Measures will include expanding compulsory school attendance to all the days of the week from 8am to 6pm for children of collège age (11 to 15).

“In the day the place to be is at school, to work and to learn,” said Attal, who was also marking 100 days in office since being appointed in January by President Emmanuel Macron to turn round the government’s fortunes.

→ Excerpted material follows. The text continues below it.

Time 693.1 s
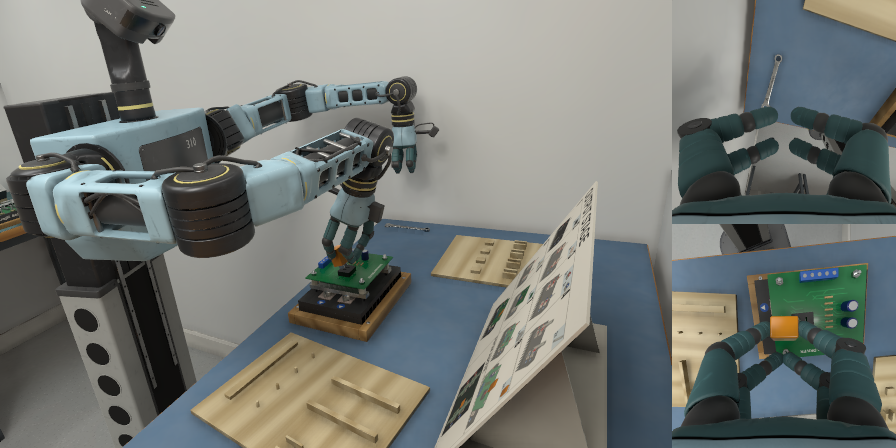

Parents needed to take more responsibility, said Attal, warning that particularly disruptive children would have sanctions marked on their final grades.

OPINION: No, France is not suffering an unprecedented wave of violence

Promoting an old-fashioned back-to-basics approach to school authority, he said “You break something – you repair it. You make a mess – you clear it up. And if you disobey – we teach you respect.”

Attal also floated the possibility of children in exceptional cases being denied the right to special treatment on account of their minority in legal cases.

Thus 16-year-olds could be forced to immediately appear in court after violations “like adults”, he said. In France, the age of majority is 18, in accordance with the UN Convention on the Rights of the Child.

Macron and Attal face an uphill struggle to reverse the tide ahead of the European elections. Current polls point to the risk of a major debacle that would overshadow the rest of the president’s second mandate up to 2027.

A poll this week by Ifop-Fiducial showed the RN on 32.5 percent with the government coalition way behind on 18 percent.